Giving Gerry the benefit of the doubt, what he really means is not “a free market of competing ideas” but: the absence of censorship. I do not think I have mischaracterized his argument – “Democracy works best when there is a free marketplace of competing ideas” – when I strip it of ambiguous jargon and loose metaphor to translate it plainly as: elections work best in the absence of censorship.
Assuming my translation is correct, I agree with Gerry that election finance laws impose an instance of censorship, and I agree that election finance laws should be scrapped. However, I submit that Gerry is entirely wrong when it comes to his rationale for scrapping election finance laws. As with all matters of government policy, the essential and defensible rationale for striking down election finances laws is: such laws are contrary to the survival and happiness of human beings.

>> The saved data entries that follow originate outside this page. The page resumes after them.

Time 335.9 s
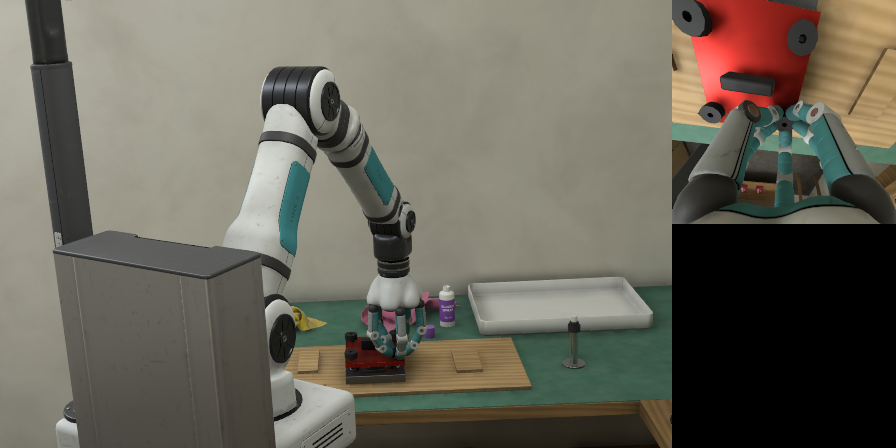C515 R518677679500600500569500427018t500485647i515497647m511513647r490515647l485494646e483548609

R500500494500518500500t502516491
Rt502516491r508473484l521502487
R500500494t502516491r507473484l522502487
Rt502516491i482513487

The facts of reality – including facts that pertain to the nature of man – are such that no man can achieve his own happiness if he is prohibited from acting upon his own rational decisions. Freedom, properly defined, is control over ones own life, liberty and property. Without freedom – without that control – the rational decisions upon which a mans survival and happiness depend cannot be acted upon. Without freedom, a man’s mind is, in effect, paralyzed. An unfree rational man is the functional equivalent of a newborn baby or, worse, a vegetable. His survival is dependent upon the whims of those who feed, house and clothe him. And, though he can be relieved of pain and suffering, his happiness is impossible, because happiness is the result of a personal achievement: the successful pursuit of ones rationally-chosen values. Such achievements require freedom.
The role of government is to ensure that each individual is not deprived of control over his own life, liberty or property without his consent. By so defending freedom, a government defends human life.

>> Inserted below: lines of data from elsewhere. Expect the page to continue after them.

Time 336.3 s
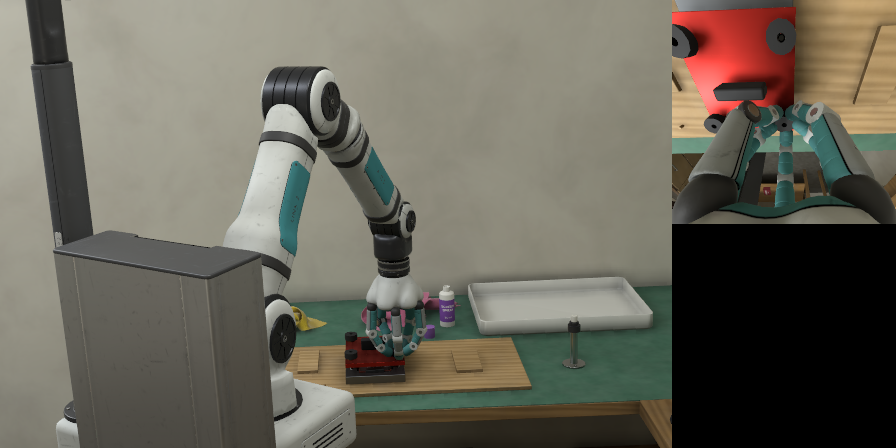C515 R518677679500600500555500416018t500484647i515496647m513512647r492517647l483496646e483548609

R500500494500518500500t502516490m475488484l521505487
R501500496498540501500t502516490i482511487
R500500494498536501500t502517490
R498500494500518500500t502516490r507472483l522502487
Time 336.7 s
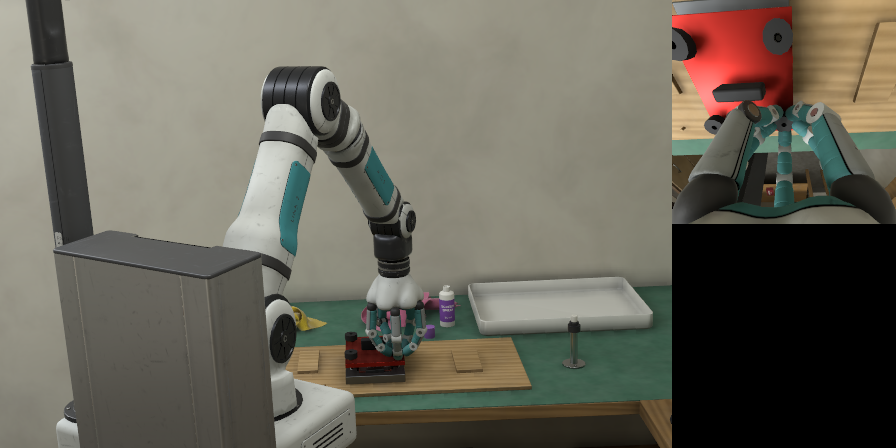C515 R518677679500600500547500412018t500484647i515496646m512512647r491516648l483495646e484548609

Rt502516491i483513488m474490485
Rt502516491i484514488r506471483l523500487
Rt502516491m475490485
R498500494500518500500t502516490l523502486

Fining or imprisoning a person for spending his own money on a perfectly peaceful service – message distribution – is a deprivation of a person’s freedom; in particular, it is a deprivation of a person’s control over his own property. Such deprivation is wrong not because it prevents elections from working best and not because it is thought to be unneeded, but because it opposes and undermines the living of a rational life; of a human life.
Elections can work better in the absence of censorship, but that is only because the absence of censorship makes rational thought, discussion and action possible…possible, but – contrary to what Gerry implies – not inevitable. If, in the absence of censorship, nobody bothers to think rationally, elections will not – by any rational standard – work any better than they do under conditions of censorship. Irrationality cannot intentionally cause anything good because it cannot intentionally cause anything at all. If all ideas and discussions during an election are irrational, irrationality might cause “democracy” to be worse in some sense or another, but the censorship of some irrational expressions will not: adding more irrational arguments to a debate does not a better democracy make.